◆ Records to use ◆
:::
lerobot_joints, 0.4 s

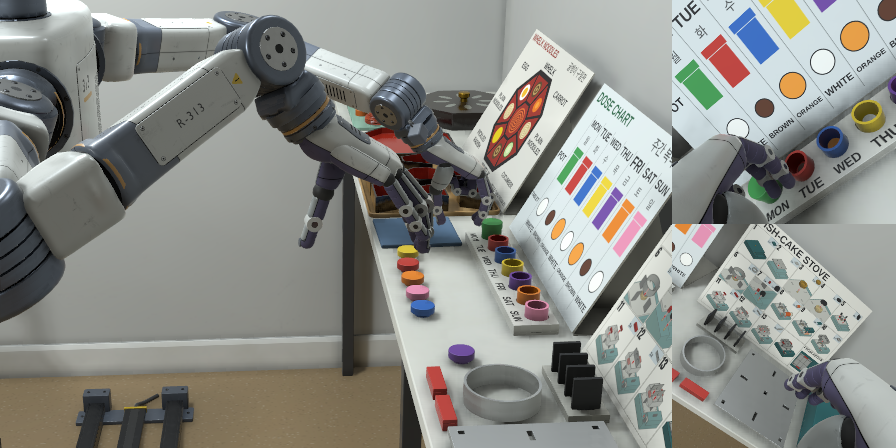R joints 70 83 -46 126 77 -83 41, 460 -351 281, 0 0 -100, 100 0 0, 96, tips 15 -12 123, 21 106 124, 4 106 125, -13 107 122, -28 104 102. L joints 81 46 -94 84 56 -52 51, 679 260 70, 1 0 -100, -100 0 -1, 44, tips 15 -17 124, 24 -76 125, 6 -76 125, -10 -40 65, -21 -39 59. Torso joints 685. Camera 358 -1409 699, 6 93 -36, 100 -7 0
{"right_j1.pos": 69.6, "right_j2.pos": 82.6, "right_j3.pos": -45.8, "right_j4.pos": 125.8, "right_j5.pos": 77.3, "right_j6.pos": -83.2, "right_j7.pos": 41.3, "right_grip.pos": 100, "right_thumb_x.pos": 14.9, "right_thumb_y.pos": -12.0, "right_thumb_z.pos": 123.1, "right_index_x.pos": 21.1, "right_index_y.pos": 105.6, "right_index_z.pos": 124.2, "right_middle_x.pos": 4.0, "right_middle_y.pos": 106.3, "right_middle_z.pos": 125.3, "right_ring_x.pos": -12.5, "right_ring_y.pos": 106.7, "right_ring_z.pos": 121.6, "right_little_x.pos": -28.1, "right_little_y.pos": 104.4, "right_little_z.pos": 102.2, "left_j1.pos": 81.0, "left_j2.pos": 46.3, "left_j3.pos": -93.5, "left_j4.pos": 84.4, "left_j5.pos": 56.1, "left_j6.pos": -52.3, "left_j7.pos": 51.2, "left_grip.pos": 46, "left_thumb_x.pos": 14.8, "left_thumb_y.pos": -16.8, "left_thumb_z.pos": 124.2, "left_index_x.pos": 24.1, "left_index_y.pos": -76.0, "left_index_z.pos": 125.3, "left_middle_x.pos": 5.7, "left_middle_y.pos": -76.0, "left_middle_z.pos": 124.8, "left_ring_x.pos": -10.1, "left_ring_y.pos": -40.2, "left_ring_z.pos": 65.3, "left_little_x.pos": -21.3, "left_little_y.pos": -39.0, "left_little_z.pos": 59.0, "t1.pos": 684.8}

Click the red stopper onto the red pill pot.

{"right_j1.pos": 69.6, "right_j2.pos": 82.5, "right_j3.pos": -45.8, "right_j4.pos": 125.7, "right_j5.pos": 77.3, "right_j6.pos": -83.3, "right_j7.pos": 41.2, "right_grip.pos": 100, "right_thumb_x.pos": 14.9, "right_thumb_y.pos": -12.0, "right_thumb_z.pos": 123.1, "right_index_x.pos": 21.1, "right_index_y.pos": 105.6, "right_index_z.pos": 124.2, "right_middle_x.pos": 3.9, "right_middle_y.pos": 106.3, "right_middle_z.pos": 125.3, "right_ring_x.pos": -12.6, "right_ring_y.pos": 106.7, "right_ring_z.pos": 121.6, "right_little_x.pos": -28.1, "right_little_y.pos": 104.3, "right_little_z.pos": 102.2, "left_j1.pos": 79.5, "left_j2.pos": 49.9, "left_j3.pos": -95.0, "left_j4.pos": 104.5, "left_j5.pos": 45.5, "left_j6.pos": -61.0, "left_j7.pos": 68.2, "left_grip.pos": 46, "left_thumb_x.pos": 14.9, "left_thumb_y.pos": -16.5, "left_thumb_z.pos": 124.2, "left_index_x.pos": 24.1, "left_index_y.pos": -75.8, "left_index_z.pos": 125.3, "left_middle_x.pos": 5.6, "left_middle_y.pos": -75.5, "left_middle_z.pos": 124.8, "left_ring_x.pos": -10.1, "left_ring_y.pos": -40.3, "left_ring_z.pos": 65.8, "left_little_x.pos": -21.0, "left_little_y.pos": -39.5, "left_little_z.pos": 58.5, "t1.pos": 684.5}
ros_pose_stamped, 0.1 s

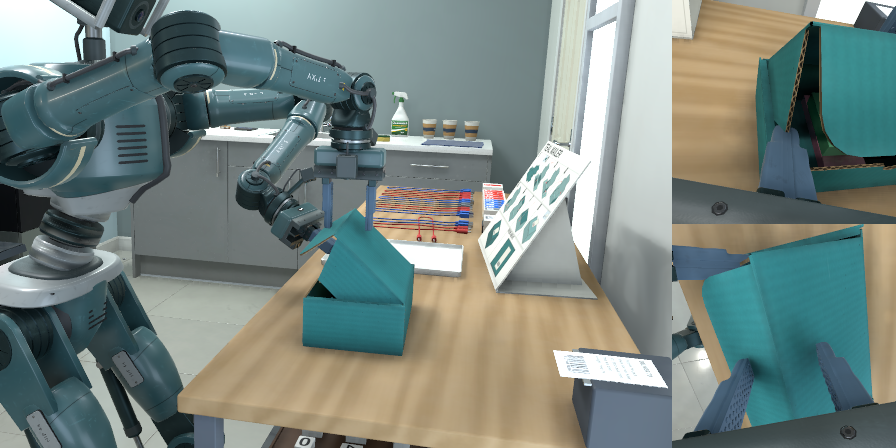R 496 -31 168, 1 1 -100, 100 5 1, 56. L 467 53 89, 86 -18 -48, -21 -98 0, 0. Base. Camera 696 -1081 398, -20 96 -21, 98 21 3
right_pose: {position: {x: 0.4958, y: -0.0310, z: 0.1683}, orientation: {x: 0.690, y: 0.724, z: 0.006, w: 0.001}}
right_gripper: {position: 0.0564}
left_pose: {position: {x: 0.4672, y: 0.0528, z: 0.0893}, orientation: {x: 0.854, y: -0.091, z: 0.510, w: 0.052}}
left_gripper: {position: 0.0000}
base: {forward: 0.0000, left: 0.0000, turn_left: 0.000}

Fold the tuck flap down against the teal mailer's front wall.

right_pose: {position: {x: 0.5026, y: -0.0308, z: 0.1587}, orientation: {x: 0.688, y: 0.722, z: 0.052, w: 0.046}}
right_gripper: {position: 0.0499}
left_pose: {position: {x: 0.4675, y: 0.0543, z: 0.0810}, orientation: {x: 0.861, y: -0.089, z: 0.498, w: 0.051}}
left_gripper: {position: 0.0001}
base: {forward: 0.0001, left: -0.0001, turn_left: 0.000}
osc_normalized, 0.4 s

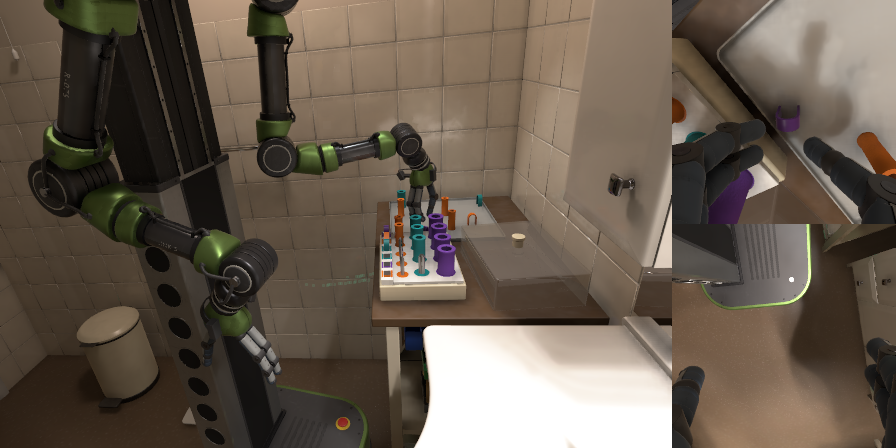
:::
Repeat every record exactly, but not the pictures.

lerobot_joints, 0.4 s

R joints 70 83 -46 126 77 -83 41, 460 -351 281, 0 0 -100, 100 0 0, 96, tips 15 -12 123, 21 106 124, 4 106 125, -13 107 122, -28 104 102. L joints 81 46 -94 84 56 -52 51, 679 260 70, 1 0 -100, -100 0 -1, 44, tips 15 -17 124, 24 -76 125, 6 -76 125, -10 -40 65, -21 -39 59. Torso joints 685. Camera 358 -1409 699, 6 93 -36, 100 -7 0
{"right_j1.pos": 69.6, "right_j2.pos": 82.6, "right_j3.pos": -45.8, "right_j4.pos": 125.8, "right_j5.pos": 77.3, "right_j6.pos": -83.2, "right_j7.pos": 41.3, "right_grip.pos": 100, "right_thumb_x.pos": 14.9, "right_thumb_y.pos": -12.0, "right_thumb_z.pos": 123.1, "right_index_x.pos": 21.1, "right_index_y.pos": 105.6, "right_index_z.pos": 124.2, "right_middle_x.pos": 4.0, "right_middle_y.pos": 106.3, "right_middle_z.pos": 125.3, "right_ring_x.pos": -12.5, "right_ring_y.pos": 106.7, "right_ring_z.pos": 121.6, "right_little_x.pos": -28.1, "right_little_y.pos": 104.4, "right_little_z.pos": 102.2, "left_j1.pos": 81.0, "left_j2.pos": 46.3, "left_j3.pos": -93.5, "left_j4.pos": 84.4, "left_j5.pos": 56.1, "left_j6.pos": -52.3, "left_j7.pos": 51.2, "left_grip.pos": 46, "left_thumb_x.pos": 14.8, "left_thumb_y.pos": -16.8, "left_thumb_z.pos": 124.2, "left_index_x.pos": 24.1, "left_index_y.pos": -76.0, "left_index_z.pos": 125.3, "left_middle_x.pos": 5.7, "left_middle_y.pos": -76.0, "left_middle_z.pos": 124.8, "left_ring_x.pos": -10.1, "left_ring_y.pos": -40.2, "left_ring_z.pos": 65.3, "left_little_x.pos": -21.3, "left_little_y.pos": -39.0, "left_little_z.pos": 59.0, "t1.pos": 684.8}

Click the red stopper onto the red pill pot.

{"right_j1.pos": 69.6, "right_j2.pos": 82.5, "right_j3.pos": -45.8, "right_j4.pos": 125.7, "right_j5.pos": 77.3, "right_j6.pos": -83.3, "right_j7.pos": 41.2, "right_grip.pos": 100, "right_thumb_x.pos": 14.9, "right_thumb_y.pos": -12.0, "right_thumb_z.pos": 123.1, "right_index_x.pos": 21.1, "right_index_y.pos": 105.6, "right_index_z.pos": 124.2, "right_middle_x.pos": 3.9, "right_middle_y.pos": 106.3, "right_middle_z.pos": 125.3, "right_ring_x.pos": -12.6, "right_ring_y.pos": 106.7, "right_ring_z.pos": 121.6, "right_little_x.pos": -28.1, "right_little_y.pos": 104.3, "right_little_z.pos": 102.2, "left_j1.pos": 79.5, "left_j2.pos": 49.9, "left_j3.pos": -95.0, "left_j4.pos": 104.5, "left_j5.pos": 45.5, "left_j6.pos": -61.0, "left_j7.pos": 68.2, "left_grip.pos": 46, "left_thumb_x.pos": 14.9, "left_thumb_y.pos": -16.5, "left_thumb_z.pos": 124.2, "left_index_x.pos": 24.1, "left_index_y.pos": -75.8, "left_index_z.pos": 125.3, "left_middle_x.pos": 5.6, "left_middle_y.pos": -75.5, "left_middle_z.pos": 124.8, "left_ring_x.pos": -10.1, "left_ring_y.pos": -40.3, "left_ring_z.pos": 65.8, "left_little_x.pos": -21.0, "left_little_y.pos": -39.5, "left_little_z.pos": 58.5, "t1.pos": 684.5}
ros_pose_stamped, 0.1 s

R 496 -31 168, 1 1 -100, 100 5 1, 56. L 467 53 89, 86 -18 -48, -21 -98 0, 0. Base. Camera 696 -1081 398, -20 96 -21, 98 21 3
right_pose: {position: {x: 0.4958, y: -0.0310, z: 0.1683}, orientation: {x: 0.690, y: 0.724, z: 0.006, w: 0.001}}
right_gripper: {position: 0.0564}
left_pose: {position: {x: 0.4672, y: 0.0528, z: 0.0893}, orientation: {x: 0.854, y: -0.091, z: 0.510, w: 0.052}}
left_gripper: {position: 0.0000}
base: {forward: 0.0000, left: 0.0000, turn_left: 0.000}

Fold the tuck flap down against the teal mailer's front wall.

right_pose: {position: {x: 0.5026, y: -0.0308, z: 0.1587}, orientation: {x: 0.688, y: 0.722, z: 0.052, w: 0.046}}
right_gripper: {position: 0.0499}
left_pose: {position: {x: 0.4675, y: 0.0543, z: 0.0810}, orientation: {x: 0.861, y: -0.089, z: 0.498, w: 0.051}}
left_gripper: {position: 0.0001}
base: {forward: 0.0001, left: -0.0001, turn_left: 0.000}
osc_normalized, 0.4 s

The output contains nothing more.